SQL/MX Release 2.0 Best Practices

Possible Implementations 29
Possible Implementations
Join Efficiency
Primary-key order can have a large impact on join performance. A typical example involves a frequently
used dimension table that is joined to a fact table.
Assume that a predicate is supplied on a column of the dimension table. If the join column in the fact
table is the first key column, the SQL/MX optimizer may read the dimension table, select the rows that
match the predicate, and then join directly to the fact table. However, if the join column is very low in the
fact table key order and MDAM query technology cannot be used, the optimizer may scan the entire
fact table and perform a hash join to the dimension table. This can be an intensive operation.
When you can identify dimension tables that are likely candidates for all or most query access, consider
promoting the join column to a higher position in the primary key order of the fact table. It might be
sufficient to place this column immediately after a column that has low cardinality, where MDAM query
technology can be used.
When multiple tables (especially large tables) share similar key columns, consider using the same ordering
and partitioning schemes for all tables. Joins between tables that have the same key and partitioning
structures are very efficient because the query might benefit from partition-by-partition key-sequence
merge joins rather than less-efficient repartition joins.
Insert Efficiency
Although insert efficiency is an important consideration for performance, usually insert efficiency should
be secondary to other considerations unless specific circumstances indicate otherwise.
The choice of primary key determines the degree of parallelism available to a data-load application. For
example, consider what occurs when SALES_DATE is the high-order column of a fact table’s primary key.

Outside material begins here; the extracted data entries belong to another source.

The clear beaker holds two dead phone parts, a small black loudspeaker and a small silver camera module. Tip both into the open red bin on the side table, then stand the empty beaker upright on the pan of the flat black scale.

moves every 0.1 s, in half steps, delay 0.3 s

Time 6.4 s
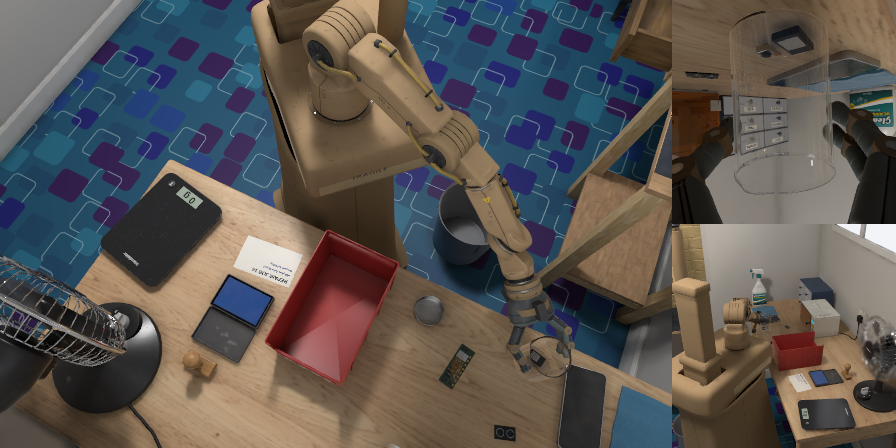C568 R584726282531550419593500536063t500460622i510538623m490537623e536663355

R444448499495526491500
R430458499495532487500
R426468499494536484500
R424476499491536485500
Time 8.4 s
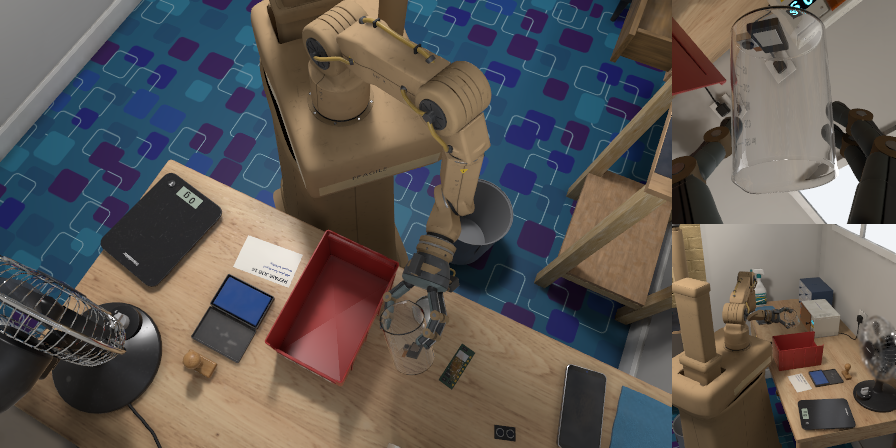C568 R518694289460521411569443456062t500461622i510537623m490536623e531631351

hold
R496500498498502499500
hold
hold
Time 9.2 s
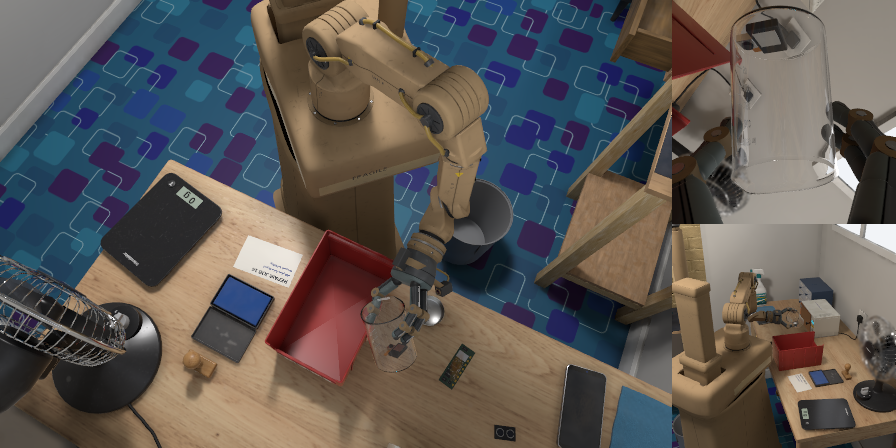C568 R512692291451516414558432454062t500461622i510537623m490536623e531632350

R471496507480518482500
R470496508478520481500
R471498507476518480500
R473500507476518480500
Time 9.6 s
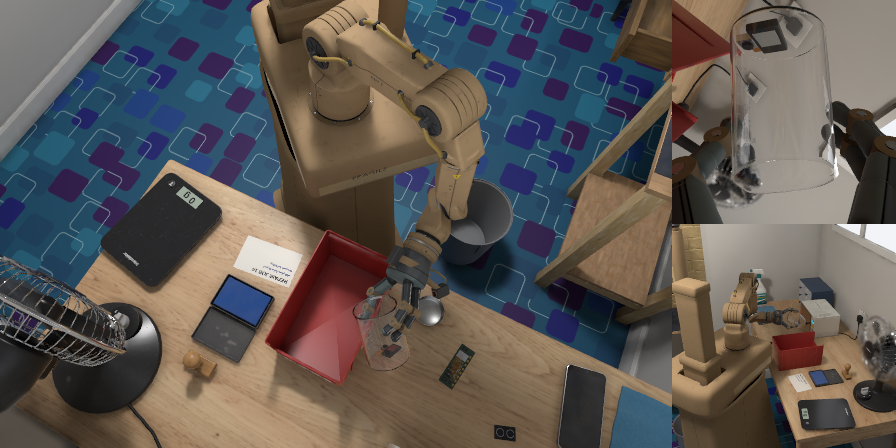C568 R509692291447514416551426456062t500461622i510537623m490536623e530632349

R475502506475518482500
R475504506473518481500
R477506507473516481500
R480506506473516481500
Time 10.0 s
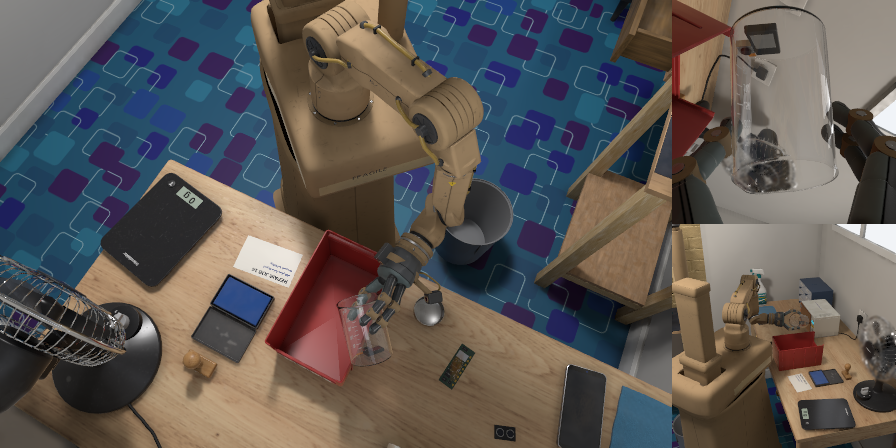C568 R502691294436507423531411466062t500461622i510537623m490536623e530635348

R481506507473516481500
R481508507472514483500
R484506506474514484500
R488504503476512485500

If data is always loaded in the order of SALES_DATE, the parallelism of the load application is limited to the
number of volumes over which an individual date can be partitioned. Conversely, if the high-order
column is ITEM_NUMBER, parallelism is inherently greater because the data are partitioned over many
more volumes. One way to balance this situation is to use hash partitioning.
Usually load processing is a batch operation that occurs regularly (each day, week, or month) and is
bounded by the time window available for the load. Query processing occurs at all other times.
Generally you should optimize query processing, which occurs frequently, rather than optimizing less-
frequent batch load processing. Your circumstances may differ, however, so you must determine the
tradeoffs that are appropriate for your application.
For example, for some applications, the batch load processing must complete within a certain time. In
this case, you should optimize the batch load processing design for best performance, even if that means
some tradeoff in query performance. See the “Fact table partitioning techniques” and “Dimension table
partitioning techniques” sections of this document for more details.
Data Clustering
In addition to providing a fast and efficient access path, the primary key should be used to physically
cluster the data. This arrangement is advantageous for sequential access methods in primary key order,
which are often used in DSS query processing, because each I/O operation reads a large block of data
from disk and transfers that data to cached memory. This enhances query performance.
When a primary key involves data that has a skewed distribution, system performance can degrade. To
ensure a satisfactory distribution of data and provide optimal query performance, you must understand
the distribution of all the column values that comprise the key. Specifying more precise partitioning values
might be sufficient for dealing with skewed values. However, if the key contains values that are severely
skewed, creating a hash partition for more uniform distribution may be easier.